DGI and ODGI are compared in terms of SNR with GI, varying both the channel efficiency $\eta$ and the number of detected photons per mode $n_2/M$. The surfaces are obtained for the twin-beam case, considering a binary object ($t_{+}=1,t_{-}=0$) and $\epsilon =0.1$.

Figure 5

Scheme of the experimental setup. In the BBO crystal two beams with perfect correlation in the photon number (twin-beam state) are generated. The probe beam interacts with the sample and is detected by a half of a CCD camera chip, while the other beam goes directly to the second half of the chip. The equivalent bucket detector on both channels is simulated by integrating (summing pixels signal) over the two regions. Two different samples are used: A set of uniform depositions of different transmittance $t_{-}$ and a biological object, i.e,. a wasp wing.

Figure 6

SNR as a function of $\epsilon$, the fraction of the detection area occupied by the deposition, for (a) $t_{-}=0$ and (b) $t_{-}=0.52$. Green refers to GI, purple to DGI, and yellow to ODGI. The dots are the experimental data, obtained for $H\sim 3\times {10}^4$ frames and an area of $\mathcal{N}=952$ pixels. The dashed lines are obtained fitting the data with the theoretical model, considering $\eta$ as a free parameter.

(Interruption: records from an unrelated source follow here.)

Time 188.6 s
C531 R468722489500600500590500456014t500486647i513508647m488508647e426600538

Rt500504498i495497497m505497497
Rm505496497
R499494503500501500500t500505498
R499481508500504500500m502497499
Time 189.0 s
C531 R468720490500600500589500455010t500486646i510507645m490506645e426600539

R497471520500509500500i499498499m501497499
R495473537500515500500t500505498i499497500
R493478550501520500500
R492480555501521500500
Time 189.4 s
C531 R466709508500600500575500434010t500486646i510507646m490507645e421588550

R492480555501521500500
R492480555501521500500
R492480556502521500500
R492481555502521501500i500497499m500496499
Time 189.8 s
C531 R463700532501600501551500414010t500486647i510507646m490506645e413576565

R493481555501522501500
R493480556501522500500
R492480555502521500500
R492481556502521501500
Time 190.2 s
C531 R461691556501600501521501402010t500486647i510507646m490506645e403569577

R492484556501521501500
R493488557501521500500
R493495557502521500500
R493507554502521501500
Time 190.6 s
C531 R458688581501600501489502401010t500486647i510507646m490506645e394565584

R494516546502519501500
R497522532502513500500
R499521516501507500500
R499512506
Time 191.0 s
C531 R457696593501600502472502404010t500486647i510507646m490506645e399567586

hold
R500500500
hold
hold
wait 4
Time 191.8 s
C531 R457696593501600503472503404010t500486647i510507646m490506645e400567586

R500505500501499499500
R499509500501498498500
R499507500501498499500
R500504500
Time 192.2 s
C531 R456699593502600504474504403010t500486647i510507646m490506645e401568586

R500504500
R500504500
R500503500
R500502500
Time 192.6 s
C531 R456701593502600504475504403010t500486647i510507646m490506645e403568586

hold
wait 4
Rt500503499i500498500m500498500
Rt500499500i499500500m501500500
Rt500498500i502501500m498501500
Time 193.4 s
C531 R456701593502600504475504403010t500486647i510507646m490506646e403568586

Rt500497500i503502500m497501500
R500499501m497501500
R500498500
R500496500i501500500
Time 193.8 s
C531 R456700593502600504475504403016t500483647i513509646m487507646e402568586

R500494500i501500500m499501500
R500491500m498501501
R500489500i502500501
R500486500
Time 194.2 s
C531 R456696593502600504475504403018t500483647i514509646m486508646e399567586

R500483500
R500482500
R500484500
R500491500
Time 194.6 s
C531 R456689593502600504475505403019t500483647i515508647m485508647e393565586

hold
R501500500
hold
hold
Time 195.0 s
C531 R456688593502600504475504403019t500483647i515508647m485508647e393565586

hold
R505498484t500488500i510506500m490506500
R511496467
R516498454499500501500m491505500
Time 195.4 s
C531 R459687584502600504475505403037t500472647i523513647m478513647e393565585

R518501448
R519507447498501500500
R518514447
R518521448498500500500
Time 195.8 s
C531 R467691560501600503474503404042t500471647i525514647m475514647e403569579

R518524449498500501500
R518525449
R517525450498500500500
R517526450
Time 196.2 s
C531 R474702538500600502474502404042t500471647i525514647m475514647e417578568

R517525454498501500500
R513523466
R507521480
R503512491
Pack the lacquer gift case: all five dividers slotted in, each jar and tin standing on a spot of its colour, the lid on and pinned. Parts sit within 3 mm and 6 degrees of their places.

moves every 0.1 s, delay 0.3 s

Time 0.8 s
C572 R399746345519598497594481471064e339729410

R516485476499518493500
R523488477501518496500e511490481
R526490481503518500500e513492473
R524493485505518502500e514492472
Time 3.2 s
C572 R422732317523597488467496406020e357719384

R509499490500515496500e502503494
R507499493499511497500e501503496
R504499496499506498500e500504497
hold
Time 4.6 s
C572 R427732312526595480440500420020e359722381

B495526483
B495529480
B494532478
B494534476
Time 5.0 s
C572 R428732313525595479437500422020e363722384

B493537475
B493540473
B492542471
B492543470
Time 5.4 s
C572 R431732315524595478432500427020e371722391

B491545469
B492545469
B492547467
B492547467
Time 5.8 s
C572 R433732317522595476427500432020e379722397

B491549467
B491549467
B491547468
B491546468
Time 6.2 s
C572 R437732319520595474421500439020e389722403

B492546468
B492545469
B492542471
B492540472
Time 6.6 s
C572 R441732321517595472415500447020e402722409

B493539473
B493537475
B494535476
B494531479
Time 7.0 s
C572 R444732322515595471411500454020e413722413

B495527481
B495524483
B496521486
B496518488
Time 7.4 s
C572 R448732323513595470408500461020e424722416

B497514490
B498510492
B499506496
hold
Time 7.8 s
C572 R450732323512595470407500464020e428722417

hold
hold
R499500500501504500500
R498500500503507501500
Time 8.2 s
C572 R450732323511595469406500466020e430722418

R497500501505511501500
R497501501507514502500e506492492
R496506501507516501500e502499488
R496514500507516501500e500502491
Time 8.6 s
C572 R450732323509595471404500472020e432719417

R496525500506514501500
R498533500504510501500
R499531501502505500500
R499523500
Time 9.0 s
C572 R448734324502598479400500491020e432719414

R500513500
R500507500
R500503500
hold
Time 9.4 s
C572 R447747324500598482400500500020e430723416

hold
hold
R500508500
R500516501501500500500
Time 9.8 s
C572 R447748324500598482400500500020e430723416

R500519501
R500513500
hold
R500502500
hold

The confidence region at $1\sigma$ is also reported as colored bands around the curves.

Figure 7

SNR as a function of $t_{-}$, fixed $\epsilon =0.52$. Green refers to GI, purple to DGI, and yellow to ODGI. The dots are the experimental data, obtained for $H\sim 3\times {10}^4$ frames and an area of $\mathcal{N}=952$ pixels. The dashed lines are obtained fitting the data with the theoretical model, considering $\eta$ as a free parameter. The confidence region at $1\sigma$ is also reported as colored bands around the curves.

Figure 8

SNR as a function of $\epsilon$, for $\eta \sim 0.5$. Green refers to GI, purple to DGI, and yellow to ODGI. The dots are the experimental data, obtained acquiring $H\sim 3\times {10}^4$ frames and considering an area of $\mathcal{N}=952$ pixels. The dashed lines are obtained fitting the data with the theoretical model, considering $\eta$ as a free parameter. The confidence region at $1\sigma$ is also reported as colored bands around the curves.

Figure 9

SNR as a function of $\epsilon$, for $\eta \sim 0.3$. Green refers to GI, purple to DGI, and yellow to ODGI. The dots are the experimental data, obtained acquiring $H\sim 3.5\times {10}^4$ frames and considering an area of $\mathcal{N}=525$ pixels. The dashed lines are obtained fitting the data with the theoretical model, considering $\eta$ as a free parameter. The confidence region at $1\sigma$ is also reported as colored bands around the curves.

Figure 10

Images of a wasp wing with spatial resolution of ${\left(5\mu \mathrm{m}\right)}^2$. (a) Direct image, obtained averaging 5000 frames. (b), (c) Reconstruction using the GI and ODGI protocol, respectively. The total region is divided into nine subregions, the protocol is applied to each of them, and finally the complete image is recovered. Forty blocks of 5000 images acquired at 2 MHz are processed.

Figure 11

Images of a green bug wing with spatial resolution of ${\left(5\mu \mathrm{m}\right)}^2$. (a) Direct image, obtained averaging 5000 frames. (b) Reconstruction using the ODGI protocol. The total region is divided into nine subregions, the protocol is applied to each of them, and finally the complete image is recovered. Eight blocks of 5000 images acquired at 100 kHz are processed. (c) $S_{\text{GI}}$ and $S_{\text{ODGI}}$ reconstruction of the border detail squared in (a). (d) $S_{\text{GI}}$ and $S_{\text{ODGI}}$ reconstruction of the spot detail squared in (a). The reconstruction for different number of frames is reported.